Inmediatamente,  la capital fue arrojada  en un caos  masivo cuando personas de la familia de los tres Príncipes habían asaltado a la ciudad para pedir prestado a todos sus amigos y parientes, empeñar todos sus objetos de valor con cada prestamista.

Una montaña de oro, plata y joyas fue enviada a Xuan Yuan Che en carritos.

Los montones de caros con títulos de propiedad para tiendas se llevaron a Liu Yue en cajas.

A excepción de las camas de palacio donde dormían el Segundo, Quinto y Séptimo Príncipe cada otro lujo fue enviado a Liu Yue.

A lo largo de la historia, los pobres se habían visto, pero ninguno tan pobre como estos Príncipes.

Ahora, incluso las Concubinas y los Príncipes que habían echado a la cárcel estaban mejor y eran mucho más ricos que estos tres príncipes.

El Emperador de Tian Zhen, Xuan Yuan Yi, había sido testigo de todo lo que ocurrió, pero sólo podía ver toda la debacle sin poder hacer nada. Los tesoros fueron enviados a Liu Yue por los propios Príncipes, que no había pronunciado ni siquiera un pequeño chillido de protesta a él, así que no estaba en condiciones de hablar.

Él sin embargo convocó a los tres príncipes y les reprendió. La reputación de la familia imperial había sido mancillada por sus travesuras. En el lado positivo, la riqueza sólo se había trasladado a otro miembro de la familia real. Si fuera otra cosa, el Emperador, no habría tenido ninguna manera de salvar la cara.

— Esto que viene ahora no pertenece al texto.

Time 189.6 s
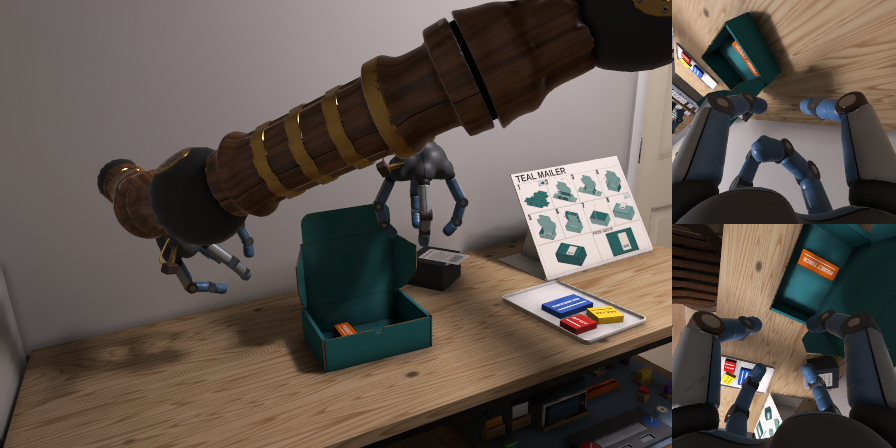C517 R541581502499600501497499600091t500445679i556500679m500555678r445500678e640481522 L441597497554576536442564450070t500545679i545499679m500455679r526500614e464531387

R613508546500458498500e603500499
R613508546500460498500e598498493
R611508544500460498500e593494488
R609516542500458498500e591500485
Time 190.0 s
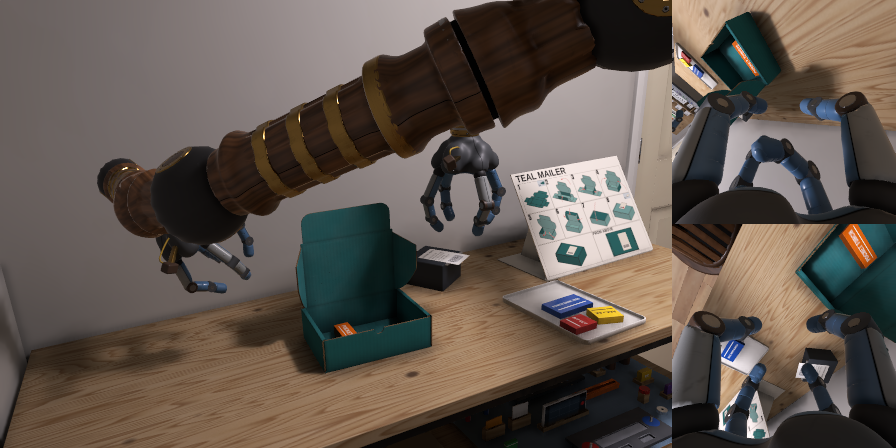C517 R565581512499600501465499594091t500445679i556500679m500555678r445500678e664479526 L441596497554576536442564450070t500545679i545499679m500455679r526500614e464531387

La reputación de Mu Rong Liu Yue en la capital de inmediato se elevó como el sol en el cielo del mediodía y se volvió casi tan famosa como el conocido mayor genio del Reino Tian Zhen, Xuan Yuan Che.

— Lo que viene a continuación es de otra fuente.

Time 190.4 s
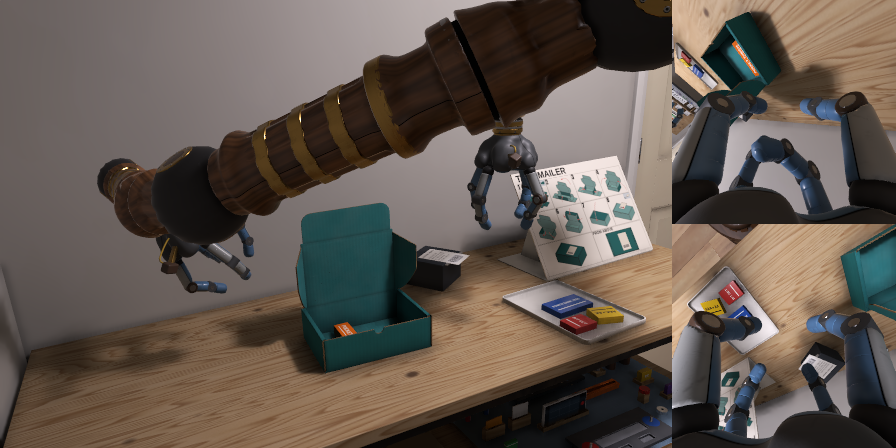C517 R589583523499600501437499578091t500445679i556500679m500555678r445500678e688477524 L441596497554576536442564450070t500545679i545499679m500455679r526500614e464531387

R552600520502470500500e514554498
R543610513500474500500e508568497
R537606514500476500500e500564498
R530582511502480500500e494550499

Todo el mundo en la calle estaba hablando de la pequeña Princesa Consorte. Si las conversaciones en las casas de té no eran sobre el Rey de Yi, estaban apuntando a su pequeña Princesa Consorte y los actos maravillosos que había presentado, volvieron a contar una y otra vez. Los nombres de Xuan Yuan Che y Mu Rong Liu Yue parecían haber acompañado a la brisa y viajaron a los cielos.

De esta manera, la historia de la intrepidez de la pareja inseparable ya se había convertido en más popular que cualquier persona en el Reino Tian Zhen, incluso el propio Emperador de Tian Zhen, Xuan Yuan Yi.


En el palacio Liu Li, ya era hora de almuerzo. La Consorte Imperial Chen, que rara vez aparecía en el palacio Liu Li con su presencia, había decidido unirse a Liu Yue y Xuan Yuan Che para el almuerzo ese día.